Cassandra Coleman was appointed to the office of mayor in 2008. She was a 21-year-old political science student at King's College in Wilkes-Barre. She was recommended for the position by her grandfather, Mayor Joseph F. Coyne III, before his death. On Monday, January 19, 2015, Cassandra Coleman resigned as mayor to take the position of Northeast Regional Director for Governor Tom Wolf. Herman Castallani took over as mayor after Coleman's resignation. Denise Adams won the mayoral election in November 2017; she was sworn in as mayor on January 2, 2018.

==Demographics==

As of the census of 2000, there were 5,955 people, 2,482 households, and 1,640 families residing in the borough. The population density was 1,278.4 PD/sqmi. There were 2,641 housing units at an average density of 567.0 /sqmi. The racial makeup of the borough was 98.69% White, 0.49% African American, 0.13% Native American, 0.13% Asian, 0.03% from other races, and 0.52% from two or more races. Hispanic or Latino of any race were 0.57% of the population.

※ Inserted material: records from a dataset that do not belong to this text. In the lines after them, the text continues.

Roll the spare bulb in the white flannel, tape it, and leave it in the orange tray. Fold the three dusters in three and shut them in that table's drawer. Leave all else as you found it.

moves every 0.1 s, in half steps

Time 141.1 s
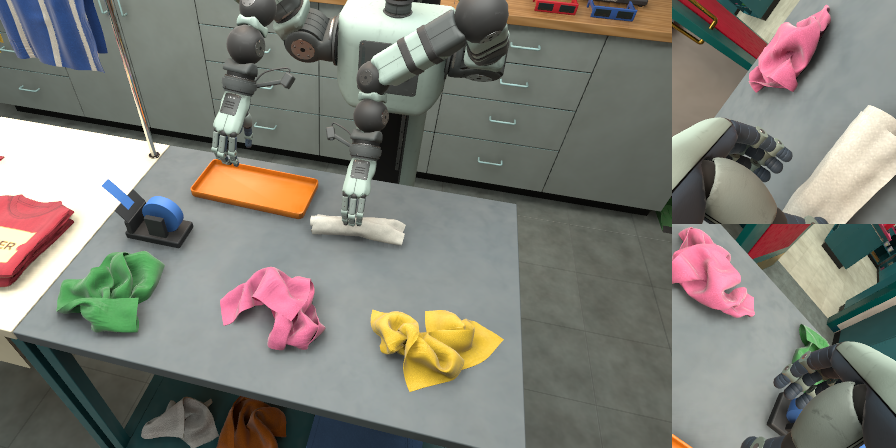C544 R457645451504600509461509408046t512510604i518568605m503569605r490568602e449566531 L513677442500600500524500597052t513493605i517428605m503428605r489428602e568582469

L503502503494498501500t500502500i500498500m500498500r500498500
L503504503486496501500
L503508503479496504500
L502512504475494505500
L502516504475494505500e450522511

There were 2,482 households, out of which 26.0% had children under the age of 18 living with them, 48.8% were married couples living together, 13.1% had a female householder with no husband present, and 33.9% were non-families. 30.1% of all households were made up of individuals, and 14.7% had someone living alone who was 65 years of age or older. The average household size was 2.35 and the average family size was 2.92.

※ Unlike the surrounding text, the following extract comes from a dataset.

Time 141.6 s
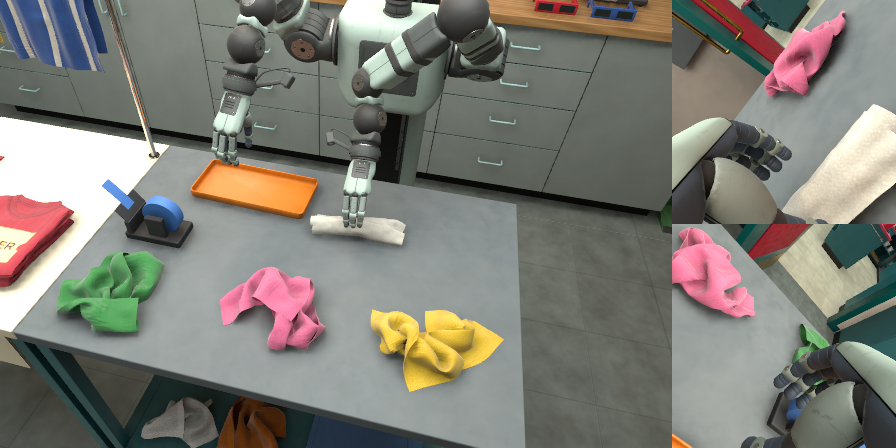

In the borough the population was spread out, with 21.0% under the age of 18, 6.9% from 18 to 24, 27.9% from 25 to 44, 23.4% from 45 to 64, and 20.9% who were 65 years of age or older. The median age was 41 years. For every 100 females, there were 84.0 males. For every 100 females age 18 and over, there were 80.3 males.

The median income for a household in the borough was $31,681, and the median income for a family was $40,050. Males had a median income of $31,569 versus $21,693 for females. The per capita income for the borough was $16,022. About 7.6% of families and 8.5% of the population were below the poverty line, including 11.1% of those under age 18 and 5.8% of those age 65 or over.

Historical population
| Census | Pop. | Note | %± |
| 1890 | 790 |  | — |
| 1900 | 1,948 |  | 146.6% |
| 1910 | 3,537 |  | 81.6% |
| 1920 | 4,176 |  | 18.1% |
| 1930 | 5,724 |  | 37.1% |
| 1940 | 5,802 |  | 1.4% |
| 1950 | 5,130 |  | −11.6% |
| 1960 | 4,747 |  | −7.5% |
| 1970 | 4,670 |  | −1.6% |
| 1980 | 5,493 |  | 17.6% |
| 1990 | 5,691 |  | 3.6% |
| 2000 | 5,955 |  | 4.6% |
| 2010 | 5,652 |  | −5.1% |
| 2020 | 5,514 |  | −2.4% |
| 2021 (est.) | 5,510 | Decrease | −0.1% |
Sources:

==Education==
It is in the Wyoming Area School District.

==Notable people==
- Joe Amato, five-time NHRA Top Fuel champion
- Anthony Petrosky, poet
- Ann A. Bernatitus, United States Navy nurse during World War II. First American recipient of the Legion of Merit.